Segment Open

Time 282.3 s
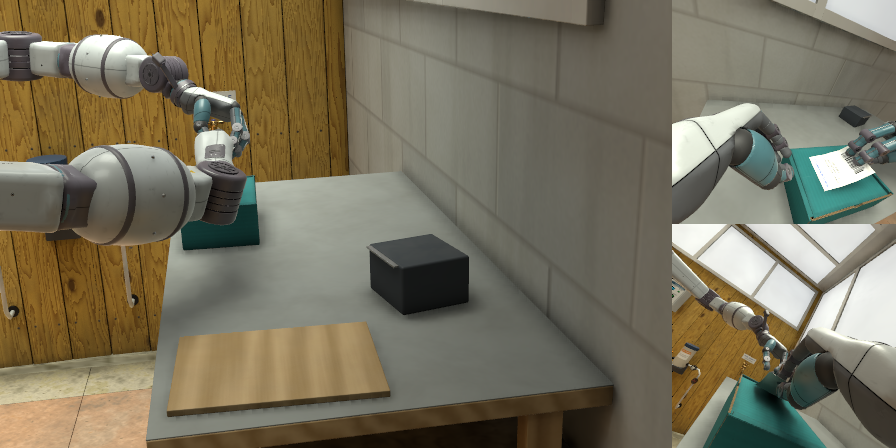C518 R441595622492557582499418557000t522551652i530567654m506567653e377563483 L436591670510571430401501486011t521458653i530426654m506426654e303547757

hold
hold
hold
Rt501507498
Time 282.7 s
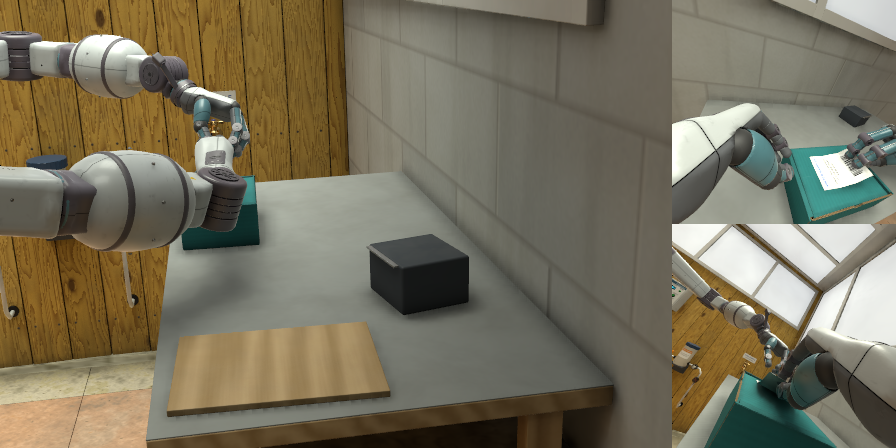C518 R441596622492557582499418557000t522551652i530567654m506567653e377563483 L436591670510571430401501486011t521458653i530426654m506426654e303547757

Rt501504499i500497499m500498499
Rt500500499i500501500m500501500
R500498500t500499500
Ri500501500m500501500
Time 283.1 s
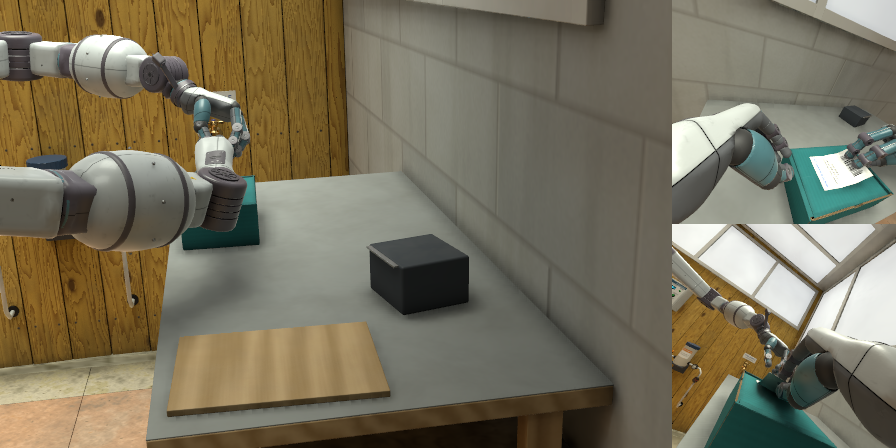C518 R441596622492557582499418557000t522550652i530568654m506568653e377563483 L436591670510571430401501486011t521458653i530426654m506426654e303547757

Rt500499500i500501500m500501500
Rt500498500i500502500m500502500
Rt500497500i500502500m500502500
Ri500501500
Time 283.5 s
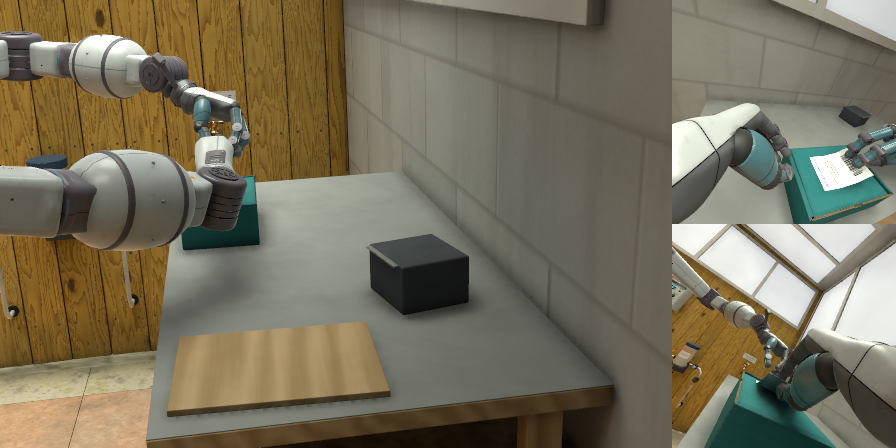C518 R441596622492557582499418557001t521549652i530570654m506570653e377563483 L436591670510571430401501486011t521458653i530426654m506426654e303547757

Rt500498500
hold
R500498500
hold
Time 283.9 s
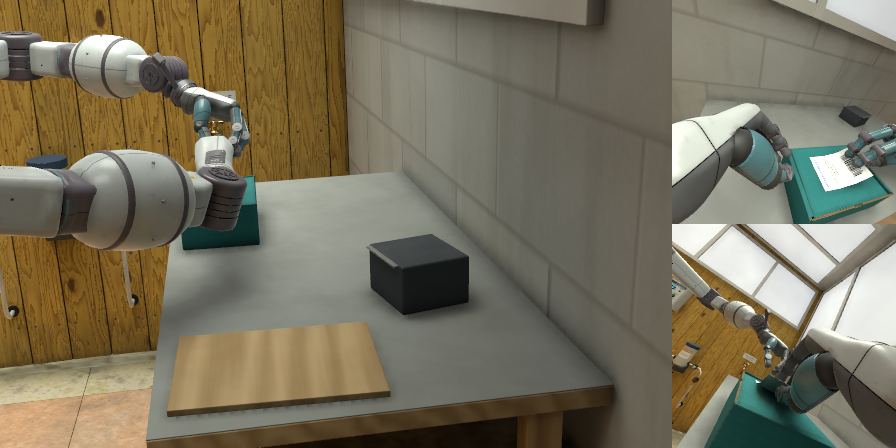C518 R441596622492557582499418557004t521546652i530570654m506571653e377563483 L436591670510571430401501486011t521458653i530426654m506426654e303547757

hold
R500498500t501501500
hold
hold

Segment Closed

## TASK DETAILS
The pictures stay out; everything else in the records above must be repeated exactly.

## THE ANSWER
Time 282.3 s
C518 R441595622492557582499418557000t522551652i530567654m506567653e377563483 L436591670510571430401501486011t521458653i530426654m506426654e303547757

hold
hold
hold
Rt501507498
Time 282.7 s
C518 R441596622492557582499418557000t522551652i530567654m506567653e377563483 L436591670510571430401501486011t521458653i530426654m506426654e303547757

Rt501504499i500497499m500498499
Rt500500499i500501500m500501500
R500498500t500499500
Ri500501500m500501500
Time 283.1 s
C518 R441596622492557582499418557000t522550652i530568654m506568653e377563483 L436591670510571430401501486011t521458653i530426654m506426654e303547757

Rt500499500i500501500m500501500
Rt500498500i500502500m500502500
Rt500497500i500502500m500502500
Ri500501500
Time 283.5 s
C518 R441596622492557582499418557001t521549652i530570654m506570653e377563483 L436591670510571430401501486011t521458653i530426654m506426654e303547757

Rt500498500
hold
R500498500
hold
Time 283.9 s
C518 R441596622492557582499418557004t521546652i530570654m506571653e377563483 L436591670510571430401501486011t521458653i530426654m506426654e303547757

hold
R500498500t501501500
hold
hold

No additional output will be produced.